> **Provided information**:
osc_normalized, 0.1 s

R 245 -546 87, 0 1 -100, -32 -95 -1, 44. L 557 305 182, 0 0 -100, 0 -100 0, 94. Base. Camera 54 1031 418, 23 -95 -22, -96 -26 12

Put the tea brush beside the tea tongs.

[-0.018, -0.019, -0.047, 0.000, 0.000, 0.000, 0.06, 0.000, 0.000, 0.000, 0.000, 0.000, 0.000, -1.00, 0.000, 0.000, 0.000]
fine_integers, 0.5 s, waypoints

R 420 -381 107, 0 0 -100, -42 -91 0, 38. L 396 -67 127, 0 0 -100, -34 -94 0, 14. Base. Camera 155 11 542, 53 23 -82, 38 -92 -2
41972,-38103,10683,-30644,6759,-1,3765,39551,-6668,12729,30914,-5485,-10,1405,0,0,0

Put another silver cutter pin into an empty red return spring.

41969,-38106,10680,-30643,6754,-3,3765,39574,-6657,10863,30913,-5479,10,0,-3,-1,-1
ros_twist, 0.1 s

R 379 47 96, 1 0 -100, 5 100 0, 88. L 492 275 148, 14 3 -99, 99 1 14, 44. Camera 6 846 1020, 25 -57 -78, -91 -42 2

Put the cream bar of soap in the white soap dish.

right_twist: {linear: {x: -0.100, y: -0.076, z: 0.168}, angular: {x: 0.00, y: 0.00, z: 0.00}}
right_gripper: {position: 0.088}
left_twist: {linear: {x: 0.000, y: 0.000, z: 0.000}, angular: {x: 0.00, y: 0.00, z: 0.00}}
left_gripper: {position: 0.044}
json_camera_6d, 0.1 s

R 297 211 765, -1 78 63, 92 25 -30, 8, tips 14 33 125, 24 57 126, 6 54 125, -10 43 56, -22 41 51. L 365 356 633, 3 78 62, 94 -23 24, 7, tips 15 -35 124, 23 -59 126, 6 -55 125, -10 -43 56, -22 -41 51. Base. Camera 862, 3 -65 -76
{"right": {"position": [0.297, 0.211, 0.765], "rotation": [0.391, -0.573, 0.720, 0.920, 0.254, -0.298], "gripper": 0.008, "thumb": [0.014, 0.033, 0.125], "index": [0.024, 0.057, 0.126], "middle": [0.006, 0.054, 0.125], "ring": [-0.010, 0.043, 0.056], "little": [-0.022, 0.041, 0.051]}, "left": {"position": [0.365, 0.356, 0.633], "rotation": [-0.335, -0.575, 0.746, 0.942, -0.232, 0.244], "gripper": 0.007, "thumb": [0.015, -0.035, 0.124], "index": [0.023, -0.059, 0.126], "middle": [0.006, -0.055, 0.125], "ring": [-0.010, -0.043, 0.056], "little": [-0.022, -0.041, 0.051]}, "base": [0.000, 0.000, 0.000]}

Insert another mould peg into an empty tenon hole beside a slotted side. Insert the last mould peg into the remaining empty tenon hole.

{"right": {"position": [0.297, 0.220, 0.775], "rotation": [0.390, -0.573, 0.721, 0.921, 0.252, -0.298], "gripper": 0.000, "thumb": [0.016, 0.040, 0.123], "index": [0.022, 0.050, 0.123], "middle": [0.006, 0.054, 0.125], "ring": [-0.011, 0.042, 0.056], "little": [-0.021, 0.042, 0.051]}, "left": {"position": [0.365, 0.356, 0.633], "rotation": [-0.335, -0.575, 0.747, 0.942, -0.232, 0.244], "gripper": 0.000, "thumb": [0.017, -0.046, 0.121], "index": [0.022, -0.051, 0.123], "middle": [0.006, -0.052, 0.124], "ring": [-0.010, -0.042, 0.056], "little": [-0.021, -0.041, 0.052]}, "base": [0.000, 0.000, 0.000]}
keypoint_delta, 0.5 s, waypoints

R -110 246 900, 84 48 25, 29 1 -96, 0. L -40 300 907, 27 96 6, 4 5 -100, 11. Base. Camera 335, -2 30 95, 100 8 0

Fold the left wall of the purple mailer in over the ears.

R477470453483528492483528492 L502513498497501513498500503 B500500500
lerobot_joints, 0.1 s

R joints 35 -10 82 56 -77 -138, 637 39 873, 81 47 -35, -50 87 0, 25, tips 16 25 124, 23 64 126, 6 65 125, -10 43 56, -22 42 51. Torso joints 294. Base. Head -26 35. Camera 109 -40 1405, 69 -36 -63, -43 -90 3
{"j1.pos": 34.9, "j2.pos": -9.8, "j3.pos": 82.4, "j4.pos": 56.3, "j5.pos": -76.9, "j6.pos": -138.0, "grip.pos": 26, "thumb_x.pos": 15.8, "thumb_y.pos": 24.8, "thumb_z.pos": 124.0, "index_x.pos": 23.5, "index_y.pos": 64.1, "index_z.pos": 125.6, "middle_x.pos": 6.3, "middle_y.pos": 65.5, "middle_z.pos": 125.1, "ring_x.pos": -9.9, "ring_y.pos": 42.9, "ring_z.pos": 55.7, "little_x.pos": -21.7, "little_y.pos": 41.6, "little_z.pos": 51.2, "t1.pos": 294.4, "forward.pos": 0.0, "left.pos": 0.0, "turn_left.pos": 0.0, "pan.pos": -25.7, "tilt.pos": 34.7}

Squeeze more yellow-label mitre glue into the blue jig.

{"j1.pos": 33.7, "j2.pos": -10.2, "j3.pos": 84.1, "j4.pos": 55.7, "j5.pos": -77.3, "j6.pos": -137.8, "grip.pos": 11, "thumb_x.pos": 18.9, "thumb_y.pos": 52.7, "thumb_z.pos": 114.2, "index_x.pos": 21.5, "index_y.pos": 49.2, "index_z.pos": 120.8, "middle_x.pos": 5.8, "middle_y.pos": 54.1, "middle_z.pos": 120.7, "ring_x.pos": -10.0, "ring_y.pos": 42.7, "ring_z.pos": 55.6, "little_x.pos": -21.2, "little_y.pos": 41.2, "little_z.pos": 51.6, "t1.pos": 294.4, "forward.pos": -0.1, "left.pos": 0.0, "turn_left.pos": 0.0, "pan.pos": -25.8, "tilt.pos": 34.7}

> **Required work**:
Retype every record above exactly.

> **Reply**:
osc_normalized, 0.1 s

R 245 -546 87, 0 1 -100, -32 -95 -1, 44. L 557 305 182, 0 0 -100, 0 -100 0, 94. Base. Camera 54 1031 418, 23 -95 -22, -96 -26 12

Put the tea brush beside the tea tongs.

[-0.018, -0.019, -0.047, 0.000, 0.000, 0.000, 0.06, 0.000, 0.000, 0.000, 0.000, 0.000, 0.000, -1.00, 0.000, 0.000, 0.000]
fine_integers, 0.5 s, waypoints

R 420 -381 107, 0 0 -100, -42 -91 0, 38. L 396 -67 127, 0 0 -100, -34 -94 0, 14. Base. Camera 155 11 542, 53 23 -82, 38 -92 -2
41972,-38103,10683,-30644,6759,-1,3765,39551,-6668,12729,30914,-5485,-10,1405,0,0,0

Put another silver cutter pin into an empty red return spring.

41969,-38106,10680,-30643,6754,-3,3765,39574,-6657,10863,30913,-5479,10,0,-3,-1,-1
ros_twist, 0.1 s

R 379 47 96, 1 0 -100, 5 100 0, 88. L 492 275 148, 14 3 -99, 99 1 14, 44. Camera 6 846 1020, 25 -57 -78, -91 -42 2

Put the cream bar of soap in the white soap dish.

right_twist: {linear: {x: -0.100, y: -0.076, z: 0.168}, angular: {x: 0.00, y: 0.00, z: 0.00}}
right_gripper: {position: 0.088}
left_twist: {linear: {x: 0.000, y: 0.000, z: 0.000}, angular: {x: 0.00, y: 0.00, z: 0.00}}
left_gripper: {position: 0.044}
json_camera_6d, 0.1 s

R 297 211 765, -1 78 63, 92 25 -30, 8, tips 14 33 125, 24 57 126, 6 54 125, -10 43 56, -22 41 51. L 365 356 633, 3 78 62, 94 -23 24, 7, tips 15 -35 124, 23 -59 126, 6 -55 125, -10 -43 56, -22 -41 51. Base. Camera 862, 3 -65 -76
{"right": {"position": [0.297, 0.211, 0.765], "rotation": [0.391, -0.573, 0.720, 0.920, 0.254, -0.298], "gripper": 0.008, "thumb": [0.014, 0.033, 0.125], "index": [0.024, 0.057, 0.126], "middle": [0.006, 0.054, 0.125], "ring": [-0.010, 0.043, 0.056], "little": [-0.022, 0.041, 0.051]}, "left": {"position": [0.365, 0.356, 0.633], "rotation": [-0.335, -0.575, 0.746, 0.942, -0.232, 0.244], "gripper": 0.007, "thumb": [0.015, -0.035, 0.124], "index": [0.023, -0.059, 0.126], "middle": [0.006, -0.055, 0.125], "ring": [-0.010, -0.043, 0.056], "little": [-0.022, -0.041, 0.051]}, "base": [0.000, 0.000, 0.000]}

Insert another mould peg into an empty tenon hole beside a slotted side. Insert the last mould peg into the remaining empty tenon hole.

{"right": {"position": [0.297, 0.220, 0.775], "rotation": [0.390, -0.573, 0.721, 0.921, 0.252, -0.298], "gripper": 0.000, "thumb": [0.016, 0.040, 0.123], "index": [0.022, 0.050, 0.123], "middle": [0.006, 0.054, 0.125], "ring": [-0.011, 0.042, 0.056], "little": [-0.021, 0.042, 0.051]}, "left": {"position": [0.365, 0.356, 0.633], "rotation": [-0.335, -0.575, 0.747, 0.942, -0.232, 0.244], "gripper": 0.000, "thumb": [0.017, -0.046, 0.121], "index": [0.022, -0.051, 0.123], "middle": [0.006, -0.052, 0.124], "ring": [-0.010, -0.042, 0.056], "little": [-0.021, -0.041, 0.052]}, "base": [0.000, 0.000, 0.000]}
keypoint_delta, 0.5 s, waypoints

R -110 246 900, 84 48 25, 29 1 -96, 0. L -40 300 907, 27 96 6, 4 5 -100, 11. Base. Camera 335, -2 30 95, 100 8 0

Fold the left wall of the purple mailer in over the ears.

R477470453483528492483528492 L502513498497501513498500503 B500500500
lerobot_joints, 0.1 s

R joints 35 -10 82 56 -77 -138, 637 39 873, 81 47 -35, -50 87 0, 25, tips 16 25 124, 23 64 126, 6 65 125, -10 43 56, -22 42 51. Torso joints 294. Base. Head -26 35. Camera 109 -40 1405, 69 -36 -63, -43 -90 3
{"j1.pos": 34.9, "j2.pos": -9.8, "j3.pos": 82.4, "j4.pos": 56.3, "j5.pos": -76.9, "j6.pos": -138.0, "grip.pos": 26, "thumb_x.pos": 15.8, "thumb_y.pos": 24.8, "thumb_z.pos": 124.0, "index_x.pos": 23.5, "index_y.pos": 64.1, "index_z.pos": 125.6, "middle_x.pos": 6.3, "middle_y.pos": 65.5, "middle_z.pos": 125.1, "ring_x.pos": -9.9, "ring_y.pos": 42.9, "ring_z.pos": 55.7, "little_x.pos": -21.7, "little_y.pos": 41.6, "little_z.pos": 51.2, "t1.pos": 294.4, "forward.pos": 0.0, "left.pos": 0.0, "turn_left.pos": 0.0, "pan.pos": -25.7, "tilt.pos": 34.7}

Squeeze more yellow-label mitre glue into the blue jig.

{"j1.pos": 33.7, "j2.pos": -10.2, "j3.pos": 84.1, "j4.pos": 55.7, "j5.pos": -77.3, "j6.pos": -137.8, "grip.pos": 11, "thumb_x.pos": 18.9, "thumb_y.pos": 52.7, "thumb_z.pos": 114.2, "index_x.pos": 21.5, "index_y.pos": 49.2, "index_z.pos": 120.8, "middle_x.pos": 5.8, "middle_y.pos": 54.1, "middle_z.pos": 120.7, "ring_x.pos": -10.0, "ring_y.pos": 42.7, "ring_z.pos": 55.6, "little_x.pos": -21.2, "little_y.pos": 41.2, "little_z.pos": 51.6, "t1.pos": 294.4, "forward.pos": -0.1, "left.pos": 0.0, "turn_left.pos": 0.0, "pan.pos": -25.8, "tilt.pos": 34.7}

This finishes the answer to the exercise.